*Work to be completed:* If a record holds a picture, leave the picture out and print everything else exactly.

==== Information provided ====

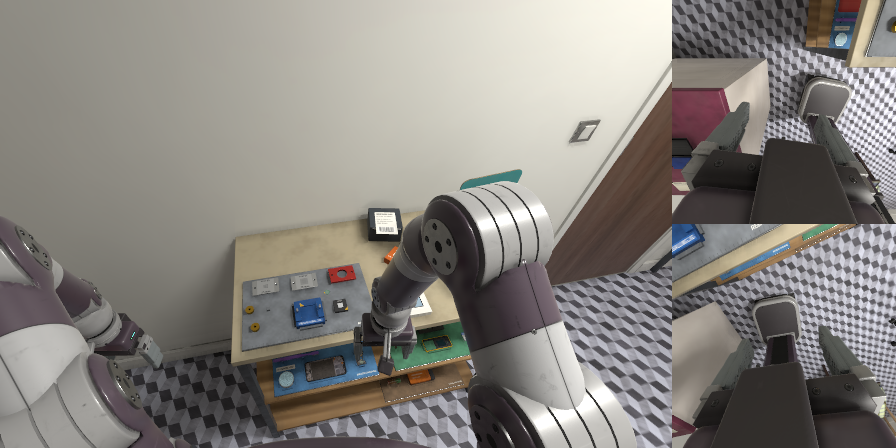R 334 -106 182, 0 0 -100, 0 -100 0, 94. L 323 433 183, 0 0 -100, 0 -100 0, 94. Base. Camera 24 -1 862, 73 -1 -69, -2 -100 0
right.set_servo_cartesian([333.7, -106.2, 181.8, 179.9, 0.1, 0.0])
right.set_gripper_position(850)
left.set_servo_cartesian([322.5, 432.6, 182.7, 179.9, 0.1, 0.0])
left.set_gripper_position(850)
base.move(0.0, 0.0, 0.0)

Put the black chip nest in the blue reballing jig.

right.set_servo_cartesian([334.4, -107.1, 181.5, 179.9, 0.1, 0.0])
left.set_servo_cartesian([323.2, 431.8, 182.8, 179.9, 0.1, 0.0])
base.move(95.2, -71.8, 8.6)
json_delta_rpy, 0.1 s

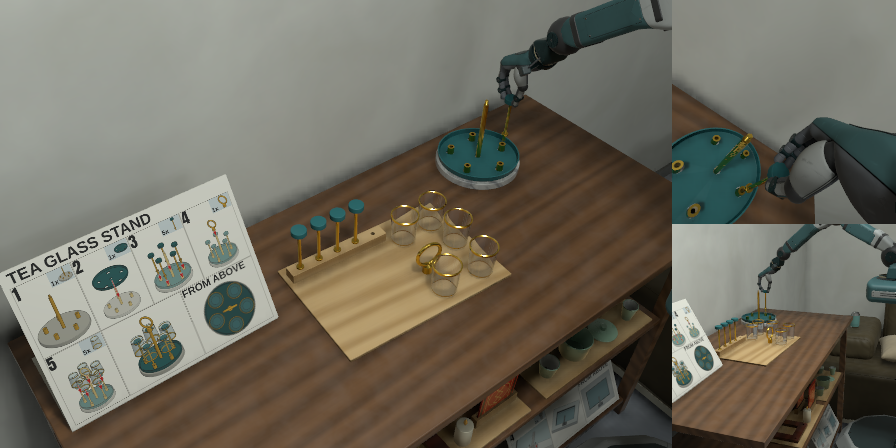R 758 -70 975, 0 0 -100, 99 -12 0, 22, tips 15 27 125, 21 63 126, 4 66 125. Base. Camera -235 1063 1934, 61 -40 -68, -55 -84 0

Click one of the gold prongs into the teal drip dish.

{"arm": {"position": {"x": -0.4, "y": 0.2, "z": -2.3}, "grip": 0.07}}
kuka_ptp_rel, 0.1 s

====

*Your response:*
R 334 -106 182, 0 0 -100, 0 -100 0, 94. L 323 433 183, 0 0 -100, 0 -100 0, 94. Base. Camera 24 -1 862, 73 -1 -69, -2 -100 0
right.set_servo_cartesian([333.7, -106.2, 181.8, 179.9, 0.1, 0.0])
right.set_gripper_position(850)
left.set_servo_cartesian([322.5, 432.6, 182.7, 179.9, 0.1, 0.0])
left.set_gripper_position(850)
base.move(0.0, 0.0, 0.0)

Put the black chip nest in the blue reballing jig.

right.set_servo_cartesian([334.4, -107.1, 181.5, 179.9, 0.1, 0.0])
left.set_servo_cartesian([323.2, 431.8, 182.8, 179.9, 0.1, 0.0])
base.move(95.2, -71.8, 8.6)
json_delta_rpy, 0.1 s

R 758 -70 975, 0 0 -100, 99 -12 0, 22, tips 15 27 125, 21 63 126, 4 66 125. Base. Camera -235 1063 1934, 61 -40 -68, -55 -84 0

Click one of the gold prongs into the teal drip dish.

{"arm": {"position": {"x": -0.4, "y": 0.2, "z": -2.3}, "grip": 0.07}}
kuka_ptp_rel, 0.1 s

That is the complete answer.